Refinery closings could push gasoline prices back to $4
— -- Gasoline prices could be edge higher this spring, thanks to the bankruptcy of a European refiner, the industry's latest casualty.
The U.S. east coast already sees the threat of a temporary spike in gasoline to $4 or more per gallon for the summer driving season and could pay some of the highest prices in the nation, due to the shutdown of refining capacity in that market.
Refining margins have compressed as oil prices have risen. On top of that, U.S. demand has continued to drop, about 4% in the last quarter, so analysts expect any rise in prices in the spring peak season to be temporary.
Over the last several years, the refining industry has shut down about 1 million barrels per day of refining capacity aimed at the east coast, the latest of which is the St. Croix Hovensa refinery, closing next month.
The bankruptcy filing last week by Swiss-based Petroplus, which operated five refineries or 4% of European capacity, adds another uncertainty and illustrates the interconnections in the international refining market.
One of the largest European refiners, Petroplus' bankruptcy throws into doubt the fate of the two refineries it was still operating, the U.K. Coryton refinery, which serves the London market, and the refinery in Ingolstadt, Germany.
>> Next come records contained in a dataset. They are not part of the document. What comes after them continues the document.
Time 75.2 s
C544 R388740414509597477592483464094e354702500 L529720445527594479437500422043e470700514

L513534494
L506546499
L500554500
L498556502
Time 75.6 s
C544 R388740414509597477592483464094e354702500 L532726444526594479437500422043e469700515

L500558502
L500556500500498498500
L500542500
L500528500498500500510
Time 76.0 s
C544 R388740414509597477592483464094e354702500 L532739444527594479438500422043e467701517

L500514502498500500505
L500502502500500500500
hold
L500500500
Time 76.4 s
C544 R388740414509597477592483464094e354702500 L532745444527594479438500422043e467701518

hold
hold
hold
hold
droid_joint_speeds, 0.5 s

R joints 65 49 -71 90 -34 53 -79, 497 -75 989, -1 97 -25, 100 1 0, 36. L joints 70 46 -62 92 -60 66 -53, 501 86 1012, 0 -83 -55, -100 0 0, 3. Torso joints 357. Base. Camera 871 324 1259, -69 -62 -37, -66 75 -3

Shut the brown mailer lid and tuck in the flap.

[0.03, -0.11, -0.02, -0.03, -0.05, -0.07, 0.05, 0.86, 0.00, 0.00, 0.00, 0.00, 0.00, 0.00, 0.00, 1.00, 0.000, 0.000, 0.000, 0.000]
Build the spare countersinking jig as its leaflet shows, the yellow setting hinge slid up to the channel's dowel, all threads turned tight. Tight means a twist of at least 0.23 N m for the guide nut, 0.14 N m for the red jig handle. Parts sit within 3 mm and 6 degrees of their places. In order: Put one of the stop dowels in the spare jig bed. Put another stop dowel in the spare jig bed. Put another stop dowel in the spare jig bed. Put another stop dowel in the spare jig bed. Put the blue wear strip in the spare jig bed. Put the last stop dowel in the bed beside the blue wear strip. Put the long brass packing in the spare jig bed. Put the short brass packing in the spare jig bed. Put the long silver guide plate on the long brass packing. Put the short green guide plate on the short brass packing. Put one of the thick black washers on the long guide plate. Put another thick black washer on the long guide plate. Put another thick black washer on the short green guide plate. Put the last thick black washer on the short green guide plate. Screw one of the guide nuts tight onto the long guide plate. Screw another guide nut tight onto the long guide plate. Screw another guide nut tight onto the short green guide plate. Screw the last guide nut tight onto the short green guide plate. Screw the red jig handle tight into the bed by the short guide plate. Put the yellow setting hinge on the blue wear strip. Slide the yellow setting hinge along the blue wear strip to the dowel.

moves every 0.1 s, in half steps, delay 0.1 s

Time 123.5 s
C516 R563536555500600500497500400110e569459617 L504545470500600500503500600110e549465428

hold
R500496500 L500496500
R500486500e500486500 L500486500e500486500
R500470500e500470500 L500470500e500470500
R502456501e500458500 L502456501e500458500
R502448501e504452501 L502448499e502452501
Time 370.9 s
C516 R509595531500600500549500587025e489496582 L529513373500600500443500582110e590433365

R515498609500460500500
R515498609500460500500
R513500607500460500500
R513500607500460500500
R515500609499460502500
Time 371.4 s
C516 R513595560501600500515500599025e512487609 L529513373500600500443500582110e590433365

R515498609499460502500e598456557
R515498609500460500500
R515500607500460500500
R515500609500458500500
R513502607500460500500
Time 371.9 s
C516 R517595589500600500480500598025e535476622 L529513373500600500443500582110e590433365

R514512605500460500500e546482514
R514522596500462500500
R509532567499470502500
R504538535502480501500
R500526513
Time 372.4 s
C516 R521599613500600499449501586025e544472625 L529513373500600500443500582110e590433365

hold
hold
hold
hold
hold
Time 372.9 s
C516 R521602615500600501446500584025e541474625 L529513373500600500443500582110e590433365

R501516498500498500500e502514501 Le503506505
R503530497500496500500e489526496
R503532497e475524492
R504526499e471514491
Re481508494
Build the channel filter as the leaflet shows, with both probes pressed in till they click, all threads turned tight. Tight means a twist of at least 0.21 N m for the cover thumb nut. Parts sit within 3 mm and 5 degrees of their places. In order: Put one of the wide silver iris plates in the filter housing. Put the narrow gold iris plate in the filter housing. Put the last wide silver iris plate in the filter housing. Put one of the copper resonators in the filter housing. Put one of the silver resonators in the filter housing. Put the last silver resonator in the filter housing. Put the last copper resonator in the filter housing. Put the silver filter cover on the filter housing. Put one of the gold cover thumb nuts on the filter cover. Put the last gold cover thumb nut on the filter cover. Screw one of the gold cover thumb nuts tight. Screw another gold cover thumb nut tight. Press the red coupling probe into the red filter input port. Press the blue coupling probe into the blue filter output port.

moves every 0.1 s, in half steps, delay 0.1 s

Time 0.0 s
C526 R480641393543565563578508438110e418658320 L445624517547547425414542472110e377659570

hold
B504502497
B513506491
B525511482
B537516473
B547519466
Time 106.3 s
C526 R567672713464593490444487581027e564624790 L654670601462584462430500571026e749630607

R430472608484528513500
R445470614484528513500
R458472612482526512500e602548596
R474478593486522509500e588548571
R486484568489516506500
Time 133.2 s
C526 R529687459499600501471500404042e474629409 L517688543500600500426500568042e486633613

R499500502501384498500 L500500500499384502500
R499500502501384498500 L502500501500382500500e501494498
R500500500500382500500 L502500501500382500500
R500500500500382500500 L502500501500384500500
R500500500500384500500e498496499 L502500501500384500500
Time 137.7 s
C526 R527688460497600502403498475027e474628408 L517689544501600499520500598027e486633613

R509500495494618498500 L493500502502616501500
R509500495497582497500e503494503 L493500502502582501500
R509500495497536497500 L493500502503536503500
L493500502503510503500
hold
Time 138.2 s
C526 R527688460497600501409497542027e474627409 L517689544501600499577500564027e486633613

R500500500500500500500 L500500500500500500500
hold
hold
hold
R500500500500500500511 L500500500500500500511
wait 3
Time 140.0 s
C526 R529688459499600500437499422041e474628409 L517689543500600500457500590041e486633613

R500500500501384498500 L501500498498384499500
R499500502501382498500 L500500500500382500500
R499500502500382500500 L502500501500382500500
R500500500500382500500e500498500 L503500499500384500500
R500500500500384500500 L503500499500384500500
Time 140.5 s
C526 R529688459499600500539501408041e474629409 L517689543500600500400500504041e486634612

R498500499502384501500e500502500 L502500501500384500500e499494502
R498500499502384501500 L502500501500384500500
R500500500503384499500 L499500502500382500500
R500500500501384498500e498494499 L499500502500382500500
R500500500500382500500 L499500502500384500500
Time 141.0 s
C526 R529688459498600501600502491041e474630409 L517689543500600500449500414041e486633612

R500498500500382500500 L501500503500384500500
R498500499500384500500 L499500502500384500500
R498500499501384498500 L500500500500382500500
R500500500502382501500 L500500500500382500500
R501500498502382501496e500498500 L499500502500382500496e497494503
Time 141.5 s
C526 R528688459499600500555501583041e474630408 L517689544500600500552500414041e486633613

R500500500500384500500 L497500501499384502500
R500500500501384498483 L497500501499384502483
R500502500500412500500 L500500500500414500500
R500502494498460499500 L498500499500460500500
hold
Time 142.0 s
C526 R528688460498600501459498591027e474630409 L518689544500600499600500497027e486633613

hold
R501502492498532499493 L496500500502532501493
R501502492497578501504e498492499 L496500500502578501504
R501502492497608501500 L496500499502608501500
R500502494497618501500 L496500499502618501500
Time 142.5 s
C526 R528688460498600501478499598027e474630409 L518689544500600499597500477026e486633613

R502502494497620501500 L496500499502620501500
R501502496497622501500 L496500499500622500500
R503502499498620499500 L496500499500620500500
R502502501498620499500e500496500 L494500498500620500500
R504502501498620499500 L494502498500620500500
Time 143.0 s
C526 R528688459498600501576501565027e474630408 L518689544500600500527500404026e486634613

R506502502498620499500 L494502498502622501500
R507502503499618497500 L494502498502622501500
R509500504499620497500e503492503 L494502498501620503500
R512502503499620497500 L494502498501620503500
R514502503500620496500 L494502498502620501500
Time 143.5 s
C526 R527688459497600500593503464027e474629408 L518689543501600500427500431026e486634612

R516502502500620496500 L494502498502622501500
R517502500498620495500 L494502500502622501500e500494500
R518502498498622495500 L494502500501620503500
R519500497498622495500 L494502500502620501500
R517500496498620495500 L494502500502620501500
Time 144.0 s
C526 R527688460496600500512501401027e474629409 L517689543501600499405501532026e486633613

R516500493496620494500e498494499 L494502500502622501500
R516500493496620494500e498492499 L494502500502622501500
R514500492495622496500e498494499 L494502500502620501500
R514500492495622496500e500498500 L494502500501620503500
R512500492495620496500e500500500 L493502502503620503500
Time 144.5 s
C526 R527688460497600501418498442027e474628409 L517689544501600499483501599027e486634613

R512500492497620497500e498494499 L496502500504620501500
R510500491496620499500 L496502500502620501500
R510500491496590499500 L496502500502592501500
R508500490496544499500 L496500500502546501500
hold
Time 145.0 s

Petroplus had previously shut three refineries due to credit problems and was forced to close the remaining two after it failed to get credit.
Barclays analysts, in a note, point out that the Petroplus shutdown on top of other refinery closings "does provide a breather to the otherwise ailing refinery margins and helps to erase almost all of the current 1.5 million barrels per day overcapacity in the market."
They note that developing countries, however, are adding refining capacity at a record pace, with China and India adding four million barrels a day this past year.
Petroplus was supplying about 19% of the U.K.'s gasoline and 11% of its diesel, according to Andrew Lipow, president of Lipow Oil Associates.
The U.S., meanwhile, imports about 100,000 barrels a day of gasoline from the U.K. "We're getting a number of different grades of gasoline from the U.K., many of which end up in the Northeast," he said. U.S. east coast gasoline demand was about 3.1 million barrels per day in 2010, with imports satisfying about 25% of that.
Lipow said the Petroplus refining system had been supplying Europe with about 250,000 barrels per day of diesel at a time when Europe is importing 500,000 barrels from the U.S.
Barclays analysts, in a note, said the gasoline likely to gain most on the Petroplus shutdown is summer grade RBOB, the reformulated gasoline blend. Hovensa was a big producer of that. RBOB on the Nymex Friday for February delivery was at $2.90 per gallon, after rising about 3% in the last month.
"I think when you add that (Petroplus) to the Conoco and Sunoco refinery closings, that's why you've seen the gasoline market rally. Tightening supplies have been underpinning the market's rally," said Gene McGillian, analyst with Tradition Energy.